Chest Tube Placement
Superficial Anatomy and Topographic Landmarks
1. Identification of superficial landmarks
2. Relationship of the ribs and neurovascular bundle
3. Recognition of the boundaries of the chest and pleural space
4. Differences between right and left chest
5. Cross-sectional anatomy to visualize layers of the chest wall
The first important concept of placing a chest tube or accessing the pleural space involves the ability to identify superficial anatomic landmarks (Fig. 43-1, A). The key landmarks for accessing the pleural space are identification of the clavicular head; midclavicular line; the anterior, middle, and posterior axillary lines; and intercostal spaces with corresponding ribs. The ability to count ribs accurately will facilitate the placement of chest tubes. In a female patient the nipple should not be used as a landmark. Instead, the inframammary fold should be used to identify the 5th rib at the anterior axillary line. In a male patient the lower border of the pectoralis major muscle is a good approximation for the site of tube insertion.
The second key concept when accessing the pleural space is to recognize that the intercostal neurovascular bundles lie just below the inferior portion of the ribs (Fig. 43-1, B). Thus it is important to place the chest tube over the most superior portion of the rib to avoid injuring the intercostal neurovascular bundle.
The third anatomic principle is to recognize the boundaries of the chest and pleural space.
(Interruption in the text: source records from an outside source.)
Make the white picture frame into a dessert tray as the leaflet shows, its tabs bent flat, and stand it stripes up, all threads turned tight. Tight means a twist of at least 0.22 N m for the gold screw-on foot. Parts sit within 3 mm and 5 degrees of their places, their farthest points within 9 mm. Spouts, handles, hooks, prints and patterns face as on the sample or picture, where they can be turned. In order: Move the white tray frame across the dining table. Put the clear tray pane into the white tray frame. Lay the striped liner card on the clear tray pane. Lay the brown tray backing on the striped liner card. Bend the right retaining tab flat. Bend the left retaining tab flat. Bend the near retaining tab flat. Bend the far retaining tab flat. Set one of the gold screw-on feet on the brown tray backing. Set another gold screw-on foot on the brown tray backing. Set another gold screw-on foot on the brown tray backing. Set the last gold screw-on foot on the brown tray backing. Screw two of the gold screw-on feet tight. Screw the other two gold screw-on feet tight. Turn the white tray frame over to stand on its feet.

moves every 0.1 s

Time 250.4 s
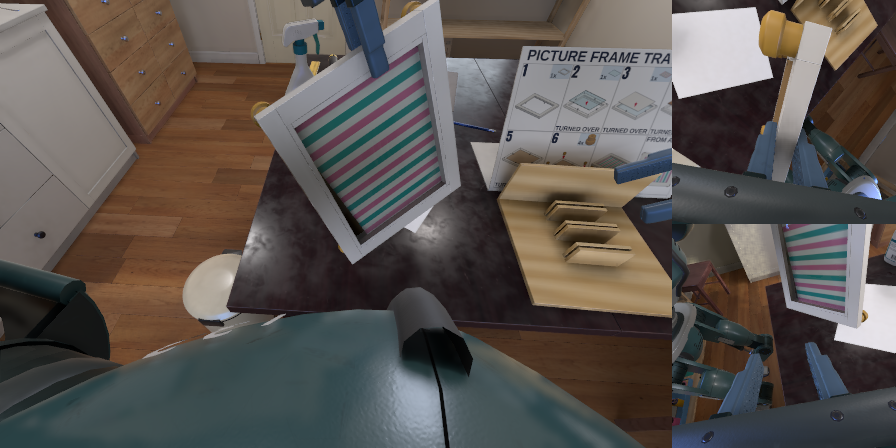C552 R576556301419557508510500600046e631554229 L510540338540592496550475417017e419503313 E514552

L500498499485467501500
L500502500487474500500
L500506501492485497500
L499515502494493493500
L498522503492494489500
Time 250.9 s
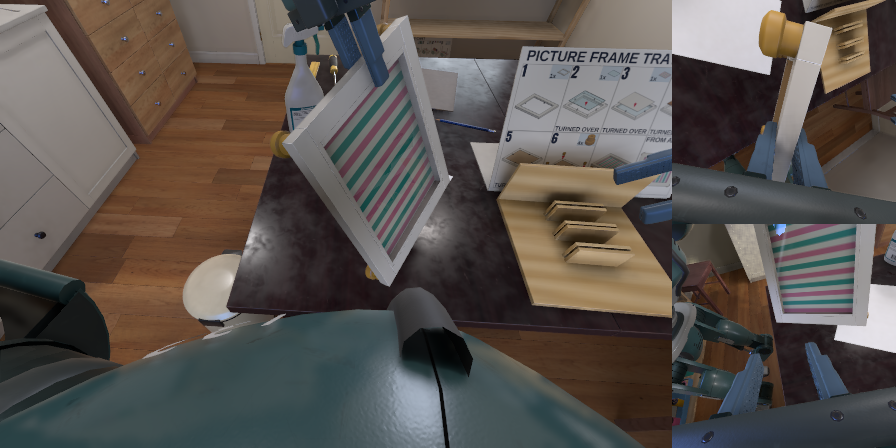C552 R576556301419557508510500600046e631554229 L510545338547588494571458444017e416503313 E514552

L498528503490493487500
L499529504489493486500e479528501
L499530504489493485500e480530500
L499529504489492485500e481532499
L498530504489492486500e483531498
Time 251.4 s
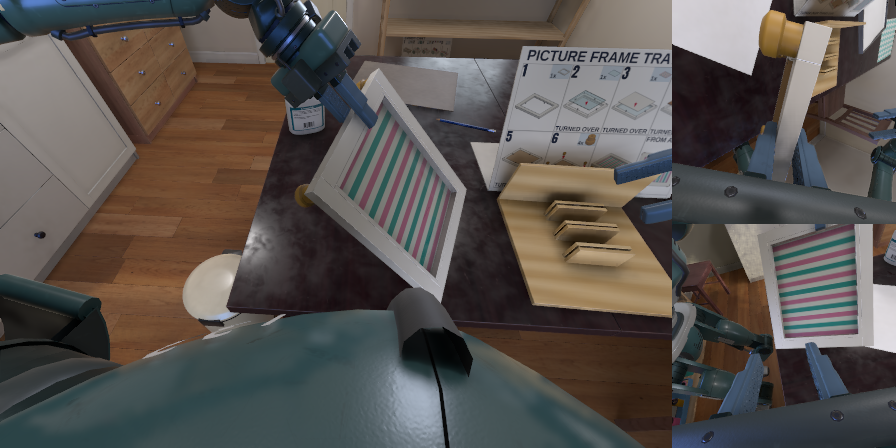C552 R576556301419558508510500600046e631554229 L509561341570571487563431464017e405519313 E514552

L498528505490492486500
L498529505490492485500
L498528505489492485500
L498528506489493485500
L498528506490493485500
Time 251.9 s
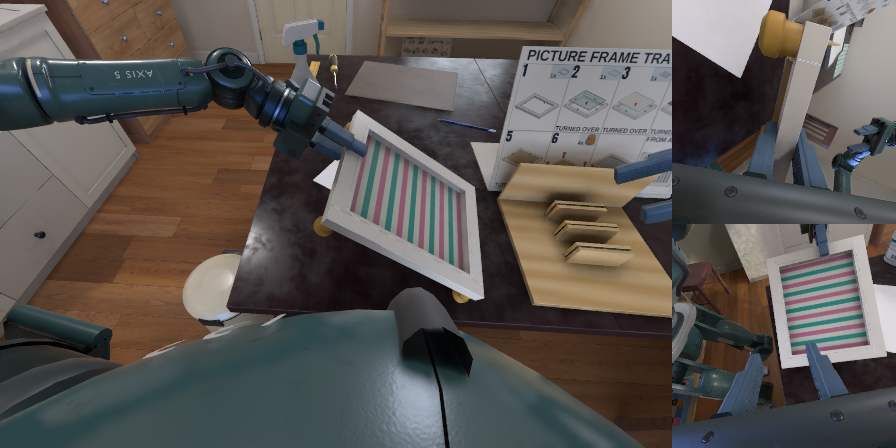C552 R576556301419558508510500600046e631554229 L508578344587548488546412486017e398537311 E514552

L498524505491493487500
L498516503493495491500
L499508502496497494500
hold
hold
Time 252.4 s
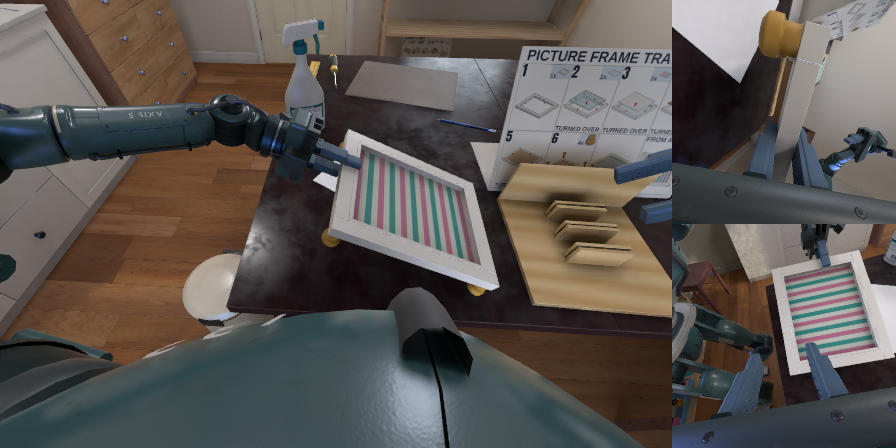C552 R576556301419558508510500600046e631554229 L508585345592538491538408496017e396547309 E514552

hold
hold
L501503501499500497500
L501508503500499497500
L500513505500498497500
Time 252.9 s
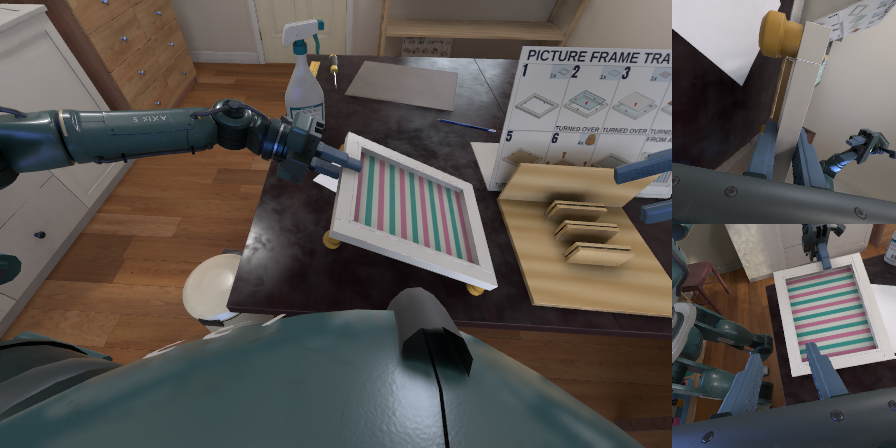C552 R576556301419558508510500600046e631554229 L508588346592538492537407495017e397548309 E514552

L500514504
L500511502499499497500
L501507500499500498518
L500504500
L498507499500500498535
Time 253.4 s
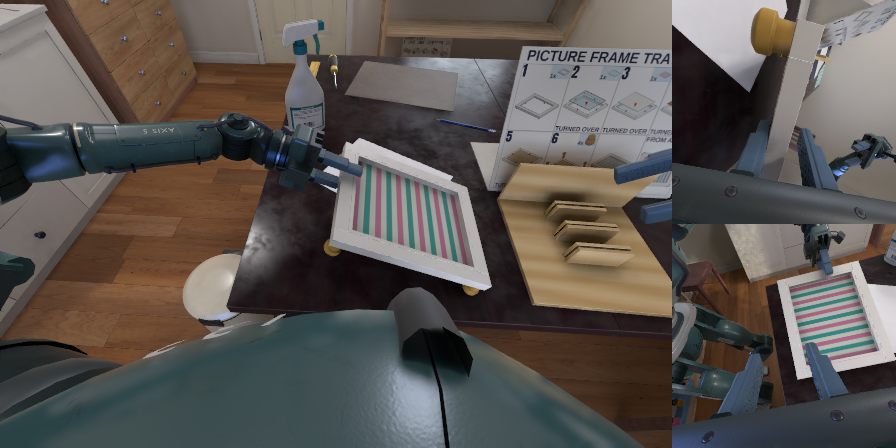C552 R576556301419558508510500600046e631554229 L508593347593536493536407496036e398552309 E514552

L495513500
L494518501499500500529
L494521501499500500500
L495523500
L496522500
Failure to recognize these boundaries can result in misadventures in chest tube placement such as placing a tube into or below the diaphragm, which can cause bleeding or injury to intraabdominal or major vascular structures (Fig. 43-2, A).
The fourth critical anatomic concept is to understand the difference between the left and right chest (Fig. 43-2, B). The key differences between the left and right chest must be appreciated when accessing the pleural space. The right lung has three lobes and the left has two lobes. The location of the horizontal fissure on the right and oblique fissure on the left is at approximately the 4th rib at the anterior axillary line. Staying below this rib can help avoid placement of the tube within a fissure.
The fifth and final important anatomic detail is to understand the cross-sectional anatomy of the chest wall and the layers that must be traversed to access the chest. These layers include the skin, subcutaneous tissue, intercostal muscles, and parietal pleura (Fig. 43-2, C).
Specific Indications and Conditions
After the incision is made, tunnel through the intercostal muscles and the parietal pleura, and enter the pleural space. The classic description is to use a medium or large Kelly clamp with combined pushing and spreading, but in an urgent situation, this procedure should be done quickly with one or two passes. Once the chest cavity is entered, be sure to spread enough to allow a finger to be placed into the chest. The chest tube can be inserted through this tunnel with the assistance of the large Kelly clamp. Either close the Kelly clamp over the tube, or place the clamp tip through one of the side holes and slide it out the end of the tube (Fig. 43-3). The Kelly clamp can assist in directing the tube posteriorly to evacuate fluid or anteriorly to evacuate a pneumothorax. All the holes in the chest tube must be within the pleural space for the tube to work properly.